Oh relish this moment, ye governance punks,
Like feisty Nell Minow and Bob A.G. Monks,
and Yerger and those who prod corporates with wit,
like Lally, Anne Simpson and Millstein and Pitt.
And governance “raters” who think you’re so blessed,
like proxy advisors (that’s you, ISS),
Glass Lewis and Moody’s, get back in your den,
I’ve just undermined the whole ICGN!
And as I strolled, grinning, outside in the lot,
I never did grasp the one thing I’d forgot:
That back in the office, and this was quite sloppy,
I’d dropped on the floor my diskette that was floppy.

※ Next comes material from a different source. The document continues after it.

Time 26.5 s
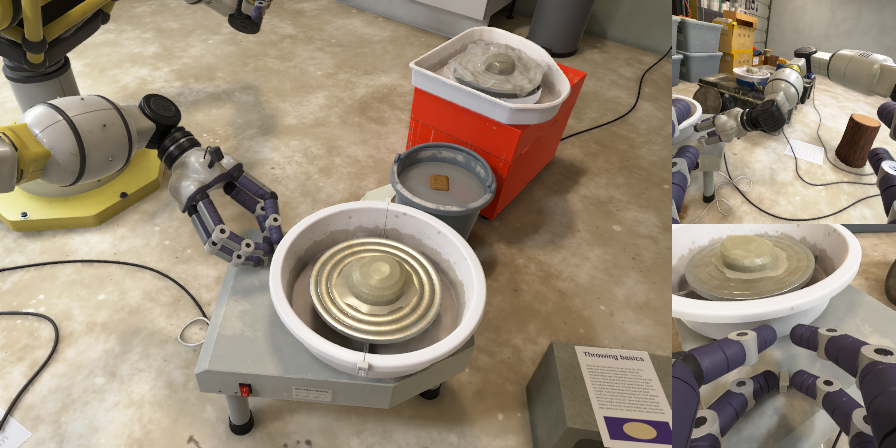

And Jasperhams, damn you, old man! How you dare
conspired to capture my disk unaware,
and transfer to counsel a thorough report
that caused all the lawsuits that led to the court.
And though I claimed innocence (how I did plead!)
the jury said, “guilty,” the judge then agreed,
and though I had fainted and mustered some tears,
the sentencing judge gave me two hundred years.
And that’s why this winter—this cold, cold wet day—
I’m not on my yacht with my Klee and Monet,
but stuck in a cell wearing dirty striped shorts,
with Ebbers, Kozlowsi, Lay, Rigas and Swartz.
And thus, my dear friends, lies a lesson of risk:
That bastards like Jasperhams may find your disk.
So trust me: the law is a thing you can’t duck.
So Sarbanes and Oxley: I guess I’m the schmuck.